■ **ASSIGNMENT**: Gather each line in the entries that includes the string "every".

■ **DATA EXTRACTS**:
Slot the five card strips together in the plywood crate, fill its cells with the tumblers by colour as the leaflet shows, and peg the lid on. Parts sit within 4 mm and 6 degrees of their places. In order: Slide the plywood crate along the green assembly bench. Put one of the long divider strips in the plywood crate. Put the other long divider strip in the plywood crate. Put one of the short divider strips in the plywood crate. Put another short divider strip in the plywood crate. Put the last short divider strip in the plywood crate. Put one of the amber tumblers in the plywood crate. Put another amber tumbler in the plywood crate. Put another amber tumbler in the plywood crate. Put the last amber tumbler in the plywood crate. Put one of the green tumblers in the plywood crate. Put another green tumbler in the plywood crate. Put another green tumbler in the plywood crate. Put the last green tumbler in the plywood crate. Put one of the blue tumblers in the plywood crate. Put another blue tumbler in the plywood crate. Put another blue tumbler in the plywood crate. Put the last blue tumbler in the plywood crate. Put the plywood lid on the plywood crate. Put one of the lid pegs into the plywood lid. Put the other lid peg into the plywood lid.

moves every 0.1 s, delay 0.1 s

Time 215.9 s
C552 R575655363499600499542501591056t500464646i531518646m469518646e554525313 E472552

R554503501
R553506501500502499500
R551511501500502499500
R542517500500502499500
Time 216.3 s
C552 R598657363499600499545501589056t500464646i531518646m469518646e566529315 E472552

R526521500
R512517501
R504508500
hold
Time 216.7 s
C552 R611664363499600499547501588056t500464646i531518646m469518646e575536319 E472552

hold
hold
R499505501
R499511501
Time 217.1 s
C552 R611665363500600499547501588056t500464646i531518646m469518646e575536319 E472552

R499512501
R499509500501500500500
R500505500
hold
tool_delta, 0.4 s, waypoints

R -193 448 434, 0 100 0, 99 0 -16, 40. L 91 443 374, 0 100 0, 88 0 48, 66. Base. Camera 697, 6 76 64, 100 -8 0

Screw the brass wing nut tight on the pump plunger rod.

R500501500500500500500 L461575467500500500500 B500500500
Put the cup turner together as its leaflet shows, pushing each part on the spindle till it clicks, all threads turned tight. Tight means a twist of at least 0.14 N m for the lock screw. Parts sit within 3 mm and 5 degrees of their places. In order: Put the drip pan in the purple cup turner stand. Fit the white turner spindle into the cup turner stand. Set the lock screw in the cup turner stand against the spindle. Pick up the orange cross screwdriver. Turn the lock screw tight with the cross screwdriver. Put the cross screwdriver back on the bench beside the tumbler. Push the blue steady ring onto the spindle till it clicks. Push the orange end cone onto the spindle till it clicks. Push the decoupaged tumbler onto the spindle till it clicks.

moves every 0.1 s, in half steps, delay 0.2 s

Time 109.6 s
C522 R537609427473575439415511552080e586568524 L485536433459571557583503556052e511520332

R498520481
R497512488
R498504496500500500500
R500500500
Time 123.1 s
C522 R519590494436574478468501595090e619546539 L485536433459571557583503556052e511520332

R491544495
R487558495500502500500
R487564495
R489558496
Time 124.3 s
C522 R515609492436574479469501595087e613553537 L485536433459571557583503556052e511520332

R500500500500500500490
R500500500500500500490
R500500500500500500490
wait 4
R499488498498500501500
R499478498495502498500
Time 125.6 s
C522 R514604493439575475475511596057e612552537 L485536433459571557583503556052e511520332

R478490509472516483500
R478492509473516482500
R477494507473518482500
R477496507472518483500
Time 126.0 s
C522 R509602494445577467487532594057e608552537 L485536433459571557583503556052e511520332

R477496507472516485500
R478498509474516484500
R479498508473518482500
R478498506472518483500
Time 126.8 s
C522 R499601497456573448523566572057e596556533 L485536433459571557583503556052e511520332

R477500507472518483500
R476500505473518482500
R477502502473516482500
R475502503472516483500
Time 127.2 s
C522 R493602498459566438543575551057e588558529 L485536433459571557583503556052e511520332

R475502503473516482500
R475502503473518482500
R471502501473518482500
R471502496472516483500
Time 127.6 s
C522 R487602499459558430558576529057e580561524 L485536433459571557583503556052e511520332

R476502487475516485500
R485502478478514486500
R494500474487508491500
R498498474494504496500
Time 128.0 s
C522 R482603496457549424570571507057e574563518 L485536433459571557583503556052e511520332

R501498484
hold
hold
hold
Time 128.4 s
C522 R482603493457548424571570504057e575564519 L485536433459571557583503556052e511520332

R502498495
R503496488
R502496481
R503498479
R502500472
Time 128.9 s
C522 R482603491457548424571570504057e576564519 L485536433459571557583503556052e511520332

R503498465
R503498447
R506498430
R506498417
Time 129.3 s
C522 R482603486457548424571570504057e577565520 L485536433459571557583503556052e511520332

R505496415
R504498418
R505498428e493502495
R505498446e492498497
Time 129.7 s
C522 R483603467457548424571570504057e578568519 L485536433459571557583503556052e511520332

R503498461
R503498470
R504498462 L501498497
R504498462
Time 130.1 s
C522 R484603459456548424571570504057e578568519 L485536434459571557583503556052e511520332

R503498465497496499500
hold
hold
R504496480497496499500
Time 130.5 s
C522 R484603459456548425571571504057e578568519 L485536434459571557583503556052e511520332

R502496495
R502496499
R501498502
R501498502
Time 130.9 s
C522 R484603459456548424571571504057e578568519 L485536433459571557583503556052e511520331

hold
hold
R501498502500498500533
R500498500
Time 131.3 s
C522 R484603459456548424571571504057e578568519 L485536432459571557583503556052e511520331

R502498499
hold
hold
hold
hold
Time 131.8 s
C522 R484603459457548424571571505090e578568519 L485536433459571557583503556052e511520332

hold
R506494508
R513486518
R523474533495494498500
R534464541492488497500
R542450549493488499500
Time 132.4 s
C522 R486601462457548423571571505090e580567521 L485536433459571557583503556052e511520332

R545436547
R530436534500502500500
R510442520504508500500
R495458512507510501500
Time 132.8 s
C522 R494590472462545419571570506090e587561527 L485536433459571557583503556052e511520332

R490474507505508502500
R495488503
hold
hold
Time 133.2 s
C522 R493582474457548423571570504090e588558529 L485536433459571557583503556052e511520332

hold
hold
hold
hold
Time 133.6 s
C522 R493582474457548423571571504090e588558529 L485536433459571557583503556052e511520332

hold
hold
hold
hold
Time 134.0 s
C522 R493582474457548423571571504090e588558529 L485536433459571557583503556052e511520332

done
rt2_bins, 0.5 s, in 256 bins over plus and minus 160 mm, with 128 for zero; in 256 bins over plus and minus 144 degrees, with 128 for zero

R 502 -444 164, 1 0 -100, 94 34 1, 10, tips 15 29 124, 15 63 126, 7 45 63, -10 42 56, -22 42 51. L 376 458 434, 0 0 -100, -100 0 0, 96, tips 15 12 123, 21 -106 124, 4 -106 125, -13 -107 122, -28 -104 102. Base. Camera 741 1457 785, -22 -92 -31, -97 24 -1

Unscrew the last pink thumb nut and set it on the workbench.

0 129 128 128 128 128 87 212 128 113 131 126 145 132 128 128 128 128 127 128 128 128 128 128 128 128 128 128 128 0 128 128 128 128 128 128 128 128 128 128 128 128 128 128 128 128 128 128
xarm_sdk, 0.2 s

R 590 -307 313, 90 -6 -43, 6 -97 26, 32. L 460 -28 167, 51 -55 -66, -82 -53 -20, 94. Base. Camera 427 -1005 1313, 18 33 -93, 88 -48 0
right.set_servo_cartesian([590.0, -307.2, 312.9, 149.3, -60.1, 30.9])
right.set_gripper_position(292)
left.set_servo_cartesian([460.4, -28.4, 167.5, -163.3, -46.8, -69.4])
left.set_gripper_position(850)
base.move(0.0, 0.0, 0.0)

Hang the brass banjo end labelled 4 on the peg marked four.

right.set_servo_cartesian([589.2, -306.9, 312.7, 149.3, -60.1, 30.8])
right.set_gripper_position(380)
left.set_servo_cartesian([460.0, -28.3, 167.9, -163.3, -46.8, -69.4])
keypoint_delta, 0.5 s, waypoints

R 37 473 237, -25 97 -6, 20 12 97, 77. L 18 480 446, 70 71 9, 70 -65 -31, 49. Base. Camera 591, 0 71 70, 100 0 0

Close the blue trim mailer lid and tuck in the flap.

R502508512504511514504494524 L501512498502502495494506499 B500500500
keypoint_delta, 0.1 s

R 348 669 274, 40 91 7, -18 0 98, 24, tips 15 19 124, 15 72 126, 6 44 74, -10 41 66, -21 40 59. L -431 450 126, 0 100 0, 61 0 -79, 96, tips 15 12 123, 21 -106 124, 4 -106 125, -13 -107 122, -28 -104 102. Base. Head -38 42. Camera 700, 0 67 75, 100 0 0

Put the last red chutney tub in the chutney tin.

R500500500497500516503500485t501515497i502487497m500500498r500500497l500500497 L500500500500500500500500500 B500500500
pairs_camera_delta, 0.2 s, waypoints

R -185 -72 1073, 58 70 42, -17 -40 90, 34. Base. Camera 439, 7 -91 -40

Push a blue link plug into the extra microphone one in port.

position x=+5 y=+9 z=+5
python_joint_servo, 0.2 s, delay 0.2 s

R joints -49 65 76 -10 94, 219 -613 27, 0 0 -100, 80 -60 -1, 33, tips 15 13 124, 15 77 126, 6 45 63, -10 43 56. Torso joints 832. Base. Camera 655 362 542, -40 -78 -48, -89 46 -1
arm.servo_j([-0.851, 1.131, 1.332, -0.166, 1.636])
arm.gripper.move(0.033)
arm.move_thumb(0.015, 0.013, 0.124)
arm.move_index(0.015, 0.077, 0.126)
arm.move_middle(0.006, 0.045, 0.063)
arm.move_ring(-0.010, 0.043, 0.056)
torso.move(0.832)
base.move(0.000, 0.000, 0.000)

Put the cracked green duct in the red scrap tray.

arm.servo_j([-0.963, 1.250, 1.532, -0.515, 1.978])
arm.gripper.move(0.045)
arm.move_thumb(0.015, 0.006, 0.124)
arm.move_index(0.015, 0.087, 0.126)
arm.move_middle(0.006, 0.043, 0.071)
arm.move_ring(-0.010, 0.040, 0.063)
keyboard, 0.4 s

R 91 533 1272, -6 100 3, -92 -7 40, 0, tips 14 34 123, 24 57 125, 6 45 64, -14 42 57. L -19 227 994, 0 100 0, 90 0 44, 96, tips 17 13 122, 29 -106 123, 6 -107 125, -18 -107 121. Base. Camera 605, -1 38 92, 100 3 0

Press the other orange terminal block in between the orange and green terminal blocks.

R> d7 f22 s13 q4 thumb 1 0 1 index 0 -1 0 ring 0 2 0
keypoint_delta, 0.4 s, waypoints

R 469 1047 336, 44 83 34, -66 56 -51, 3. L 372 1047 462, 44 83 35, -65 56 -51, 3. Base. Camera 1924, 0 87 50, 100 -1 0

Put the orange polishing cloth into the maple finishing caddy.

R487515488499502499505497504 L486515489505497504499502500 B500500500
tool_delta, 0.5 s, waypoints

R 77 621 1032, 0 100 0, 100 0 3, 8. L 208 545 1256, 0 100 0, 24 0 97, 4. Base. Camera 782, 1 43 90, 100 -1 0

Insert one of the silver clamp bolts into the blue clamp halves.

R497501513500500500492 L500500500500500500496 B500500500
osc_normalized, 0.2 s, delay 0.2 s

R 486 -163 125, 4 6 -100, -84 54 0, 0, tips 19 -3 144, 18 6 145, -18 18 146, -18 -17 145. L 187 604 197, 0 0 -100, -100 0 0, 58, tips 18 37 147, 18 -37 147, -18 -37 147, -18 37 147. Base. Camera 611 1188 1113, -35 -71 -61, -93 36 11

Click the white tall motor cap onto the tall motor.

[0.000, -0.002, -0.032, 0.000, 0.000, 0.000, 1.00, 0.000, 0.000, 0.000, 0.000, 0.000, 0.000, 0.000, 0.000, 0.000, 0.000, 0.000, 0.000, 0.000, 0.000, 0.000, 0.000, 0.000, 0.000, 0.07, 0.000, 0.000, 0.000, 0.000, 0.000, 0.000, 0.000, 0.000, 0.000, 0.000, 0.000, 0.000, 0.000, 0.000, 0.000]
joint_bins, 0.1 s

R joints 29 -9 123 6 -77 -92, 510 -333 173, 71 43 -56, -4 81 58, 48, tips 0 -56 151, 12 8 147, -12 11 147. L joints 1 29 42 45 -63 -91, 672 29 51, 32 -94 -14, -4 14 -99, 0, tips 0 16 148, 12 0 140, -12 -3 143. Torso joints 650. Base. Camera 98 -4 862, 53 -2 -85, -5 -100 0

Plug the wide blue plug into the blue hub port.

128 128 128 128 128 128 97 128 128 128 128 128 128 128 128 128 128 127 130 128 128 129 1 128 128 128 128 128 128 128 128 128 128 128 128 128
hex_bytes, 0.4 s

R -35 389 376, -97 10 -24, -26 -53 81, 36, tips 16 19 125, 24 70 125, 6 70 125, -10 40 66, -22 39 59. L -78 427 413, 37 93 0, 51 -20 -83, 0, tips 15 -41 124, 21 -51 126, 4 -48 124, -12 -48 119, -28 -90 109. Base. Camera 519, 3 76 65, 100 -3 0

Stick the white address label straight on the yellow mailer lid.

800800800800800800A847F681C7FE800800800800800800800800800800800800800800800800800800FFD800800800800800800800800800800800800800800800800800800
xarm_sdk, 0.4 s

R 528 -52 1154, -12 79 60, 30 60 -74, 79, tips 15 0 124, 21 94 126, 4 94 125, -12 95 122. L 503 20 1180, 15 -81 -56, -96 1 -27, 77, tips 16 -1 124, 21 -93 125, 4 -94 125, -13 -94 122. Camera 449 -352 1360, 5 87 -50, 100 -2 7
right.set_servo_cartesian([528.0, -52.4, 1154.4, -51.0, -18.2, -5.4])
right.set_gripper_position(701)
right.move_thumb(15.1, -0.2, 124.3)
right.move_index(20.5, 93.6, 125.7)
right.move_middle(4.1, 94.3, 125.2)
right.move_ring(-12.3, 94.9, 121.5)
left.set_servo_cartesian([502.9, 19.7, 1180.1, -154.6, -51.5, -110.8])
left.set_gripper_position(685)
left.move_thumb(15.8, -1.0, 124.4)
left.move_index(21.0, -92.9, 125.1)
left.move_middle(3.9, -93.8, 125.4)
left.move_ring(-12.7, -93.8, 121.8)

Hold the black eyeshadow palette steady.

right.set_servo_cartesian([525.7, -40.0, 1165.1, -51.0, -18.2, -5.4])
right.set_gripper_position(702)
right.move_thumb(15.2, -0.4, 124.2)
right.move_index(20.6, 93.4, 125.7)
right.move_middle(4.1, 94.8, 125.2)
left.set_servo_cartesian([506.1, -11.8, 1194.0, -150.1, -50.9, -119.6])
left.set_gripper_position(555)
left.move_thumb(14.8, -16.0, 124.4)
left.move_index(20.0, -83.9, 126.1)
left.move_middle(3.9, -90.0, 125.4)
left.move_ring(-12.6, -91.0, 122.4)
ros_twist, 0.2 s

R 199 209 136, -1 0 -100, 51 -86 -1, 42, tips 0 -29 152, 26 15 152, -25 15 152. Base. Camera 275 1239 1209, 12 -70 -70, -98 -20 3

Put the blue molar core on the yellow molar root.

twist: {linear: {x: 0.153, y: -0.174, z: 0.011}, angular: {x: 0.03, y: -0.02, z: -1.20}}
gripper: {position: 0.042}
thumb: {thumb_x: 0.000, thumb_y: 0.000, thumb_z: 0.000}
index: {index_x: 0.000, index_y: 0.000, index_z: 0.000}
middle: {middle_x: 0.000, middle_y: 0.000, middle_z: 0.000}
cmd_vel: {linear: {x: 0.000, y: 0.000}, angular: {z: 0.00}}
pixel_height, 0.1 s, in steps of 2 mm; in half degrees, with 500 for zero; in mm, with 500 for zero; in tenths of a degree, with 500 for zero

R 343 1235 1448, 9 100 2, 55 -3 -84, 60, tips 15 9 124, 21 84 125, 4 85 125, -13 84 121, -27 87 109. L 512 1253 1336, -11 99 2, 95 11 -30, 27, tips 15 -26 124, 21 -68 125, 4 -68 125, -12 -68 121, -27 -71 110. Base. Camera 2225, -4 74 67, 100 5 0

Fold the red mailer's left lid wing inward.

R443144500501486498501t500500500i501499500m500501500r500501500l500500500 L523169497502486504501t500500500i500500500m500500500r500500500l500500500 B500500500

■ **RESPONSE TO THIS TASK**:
moves every 0.1 s, delay 0.1 s
moves every 0.1 s, in half steps, delay 0.2 s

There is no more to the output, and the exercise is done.